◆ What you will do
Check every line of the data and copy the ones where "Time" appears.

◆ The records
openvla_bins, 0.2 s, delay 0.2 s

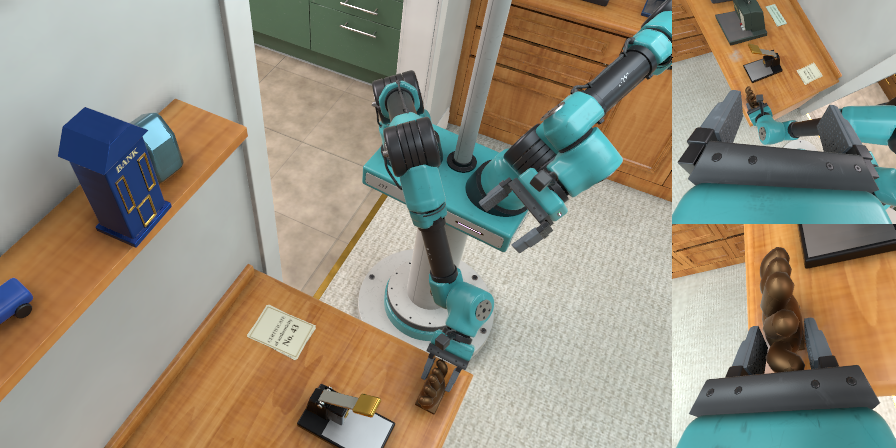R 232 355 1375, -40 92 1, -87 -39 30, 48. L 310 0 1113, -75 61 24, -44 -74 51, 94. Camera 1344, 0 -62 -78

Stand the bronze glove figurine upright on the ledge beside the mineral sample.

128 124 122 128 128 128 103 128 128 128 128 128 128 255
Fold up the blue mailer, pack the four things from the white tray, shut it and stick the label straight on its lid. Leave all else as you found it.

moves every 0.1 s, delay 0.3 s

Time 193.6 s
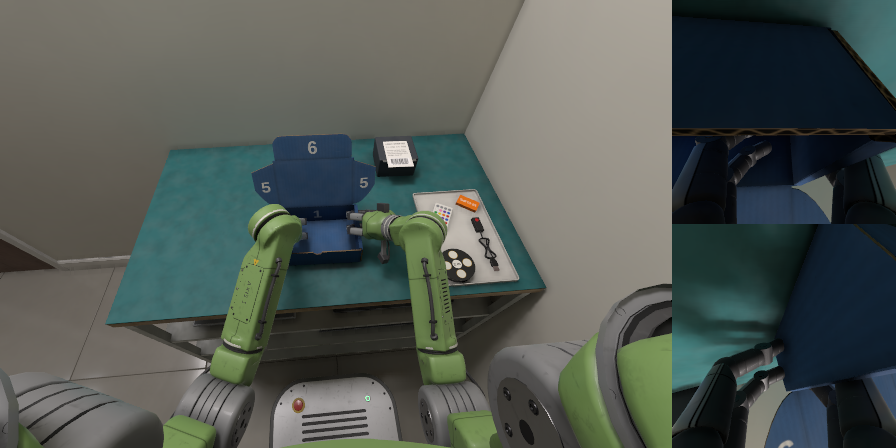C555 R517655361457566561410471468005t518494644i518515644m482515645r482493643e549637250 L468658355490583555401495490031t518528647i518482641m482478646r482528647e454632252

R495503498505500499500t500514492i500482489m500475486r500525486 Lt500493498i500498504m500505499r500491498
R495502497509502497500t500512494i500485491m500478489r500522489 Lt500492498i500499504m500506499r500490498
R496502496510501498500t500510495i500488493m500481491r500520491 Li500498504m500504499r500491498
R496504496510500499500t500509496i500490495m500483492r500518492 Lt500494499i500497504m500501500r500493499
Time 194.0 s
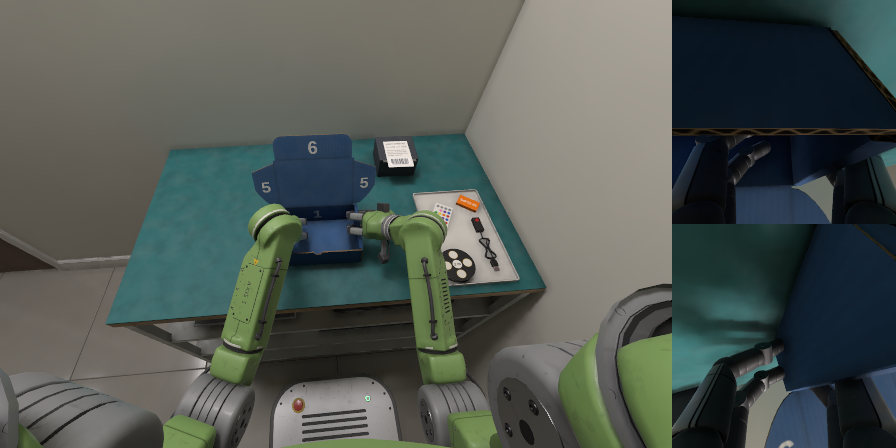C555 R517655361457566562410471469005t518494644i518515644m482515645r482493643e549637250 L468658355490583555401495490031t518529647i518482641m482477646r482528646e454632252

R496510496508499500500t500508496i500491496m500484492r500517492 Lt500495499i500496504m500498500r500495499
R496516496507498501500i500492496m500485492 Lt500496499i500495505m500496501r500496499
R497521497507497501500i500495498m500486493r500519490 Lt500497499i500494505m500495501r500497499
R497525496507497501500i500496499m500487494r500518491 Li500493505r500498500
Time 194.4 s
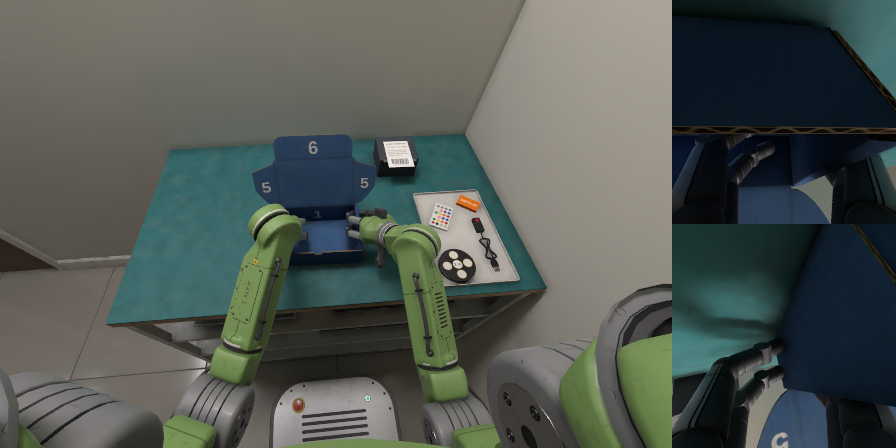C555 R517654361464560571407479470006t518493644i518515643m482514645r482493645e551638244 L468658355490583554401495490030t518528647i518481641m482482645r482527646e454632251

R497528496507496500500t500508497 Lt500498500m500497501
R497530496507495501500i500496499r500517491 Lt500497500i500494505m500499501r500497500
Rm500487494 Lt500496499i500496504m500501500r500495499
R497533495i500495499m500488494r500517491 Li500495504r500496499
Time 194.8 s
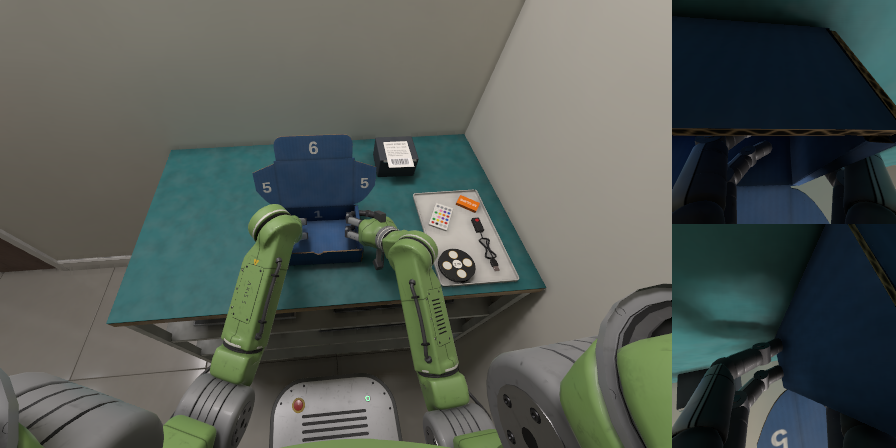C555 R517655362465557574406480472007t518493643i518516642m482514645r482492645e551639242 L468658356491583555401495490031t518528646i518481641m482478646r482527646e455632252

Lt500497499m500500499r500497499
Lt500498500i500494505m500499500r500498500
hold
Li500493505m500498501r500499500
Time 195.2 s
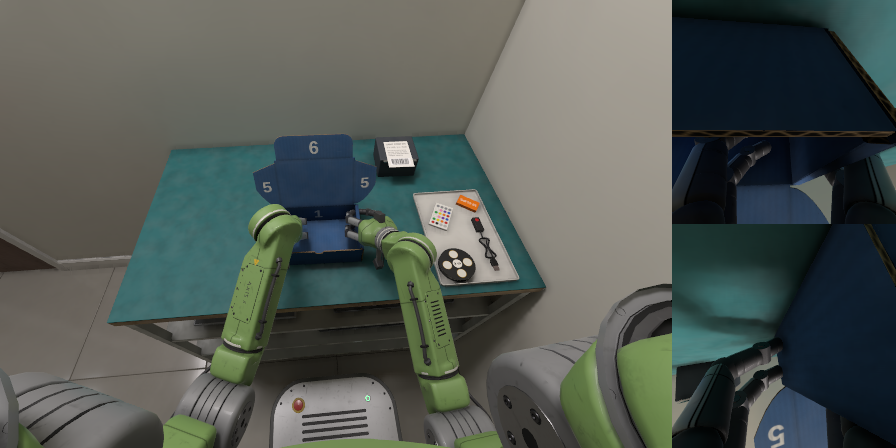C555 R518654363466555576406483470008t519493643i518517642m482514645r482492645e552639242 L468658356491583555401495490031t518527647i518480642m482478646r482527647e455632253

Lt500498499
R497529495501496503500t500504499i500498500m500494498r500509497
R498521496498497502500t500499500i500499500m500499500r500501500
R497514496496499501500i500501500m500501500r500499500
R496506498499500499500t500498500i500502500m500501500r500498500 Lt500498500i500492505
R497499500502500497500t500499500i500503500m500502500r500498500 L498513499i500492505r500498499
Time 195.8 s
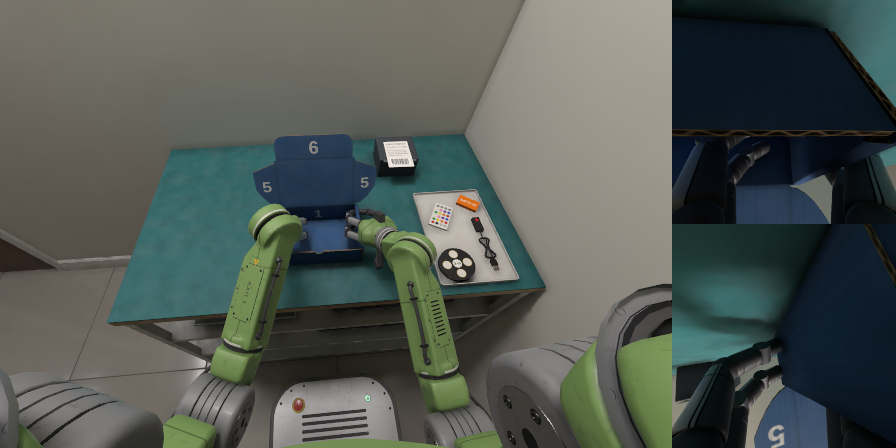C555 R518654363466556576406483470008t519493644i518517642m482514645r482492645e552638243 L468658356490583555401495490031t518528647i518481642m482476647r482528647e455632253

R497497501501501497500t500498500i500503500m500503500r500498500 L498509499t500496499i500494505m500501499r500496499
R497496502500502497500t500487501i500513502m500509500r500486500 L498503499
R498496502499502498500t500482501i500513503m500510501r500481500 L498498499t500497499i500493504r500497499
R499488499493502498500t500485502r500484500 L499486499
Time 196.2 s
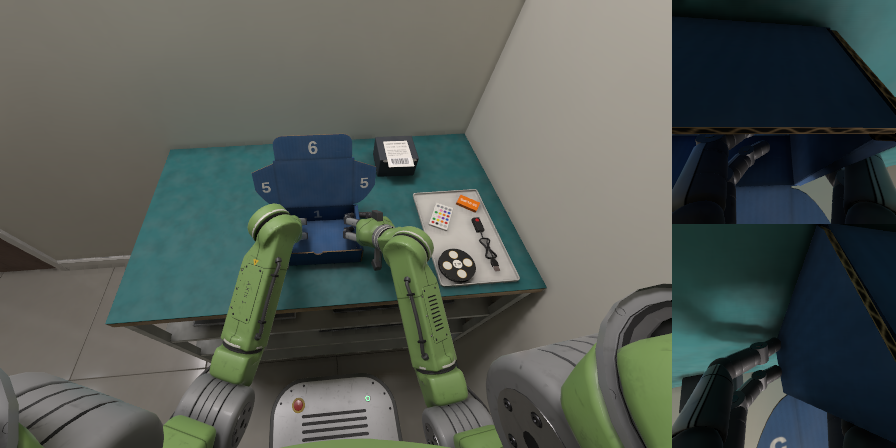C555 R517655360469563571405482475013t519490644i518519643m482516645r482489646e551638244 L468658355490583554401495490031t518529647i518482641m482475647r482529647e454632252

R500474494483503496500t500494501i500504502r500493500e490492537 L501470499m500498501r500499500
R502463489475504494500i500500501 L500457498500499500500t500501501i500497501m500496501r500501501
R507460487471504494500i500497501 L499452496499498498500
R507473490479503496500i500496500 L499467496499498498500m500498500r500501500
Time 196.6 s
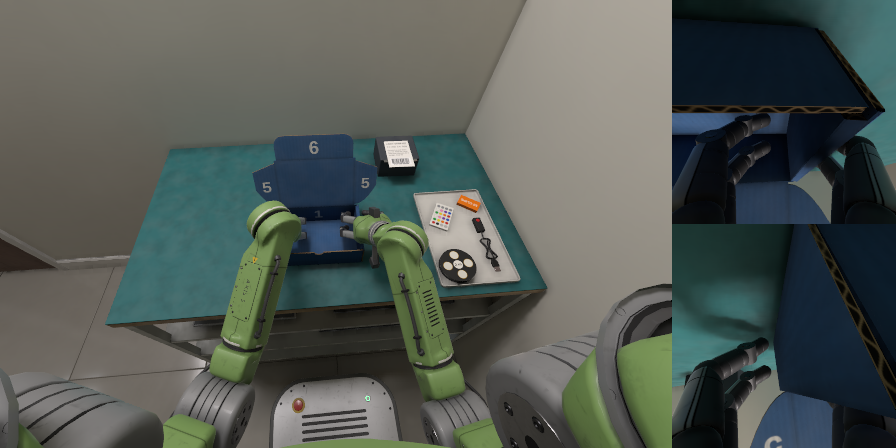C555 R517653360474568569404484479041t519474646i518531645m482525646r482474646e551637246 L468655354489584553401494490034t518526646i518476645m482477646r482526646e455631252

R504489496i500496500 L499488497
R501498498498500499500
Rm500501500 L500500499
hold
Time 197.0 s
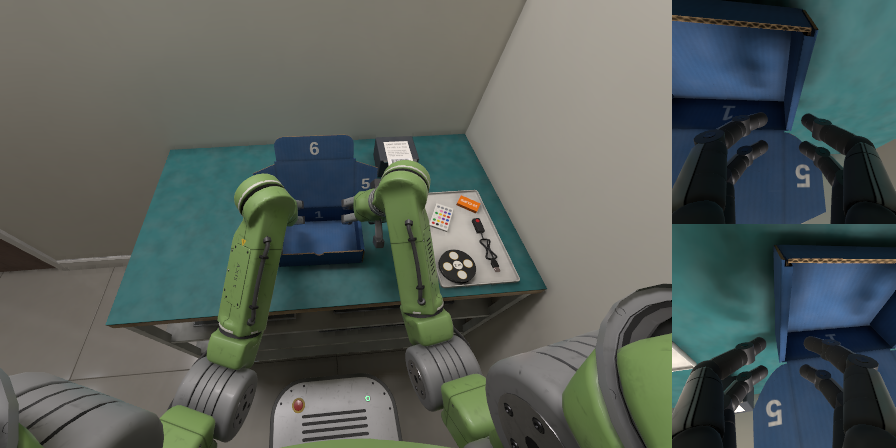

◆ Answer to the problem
Time 193.6 s
Time 194.0 s
Time 194.4 s
Time 194.8 s
Time 195.2 s
Time 195.8 s
Time 196.2 s
Time 196.6 s
Time 197.0 s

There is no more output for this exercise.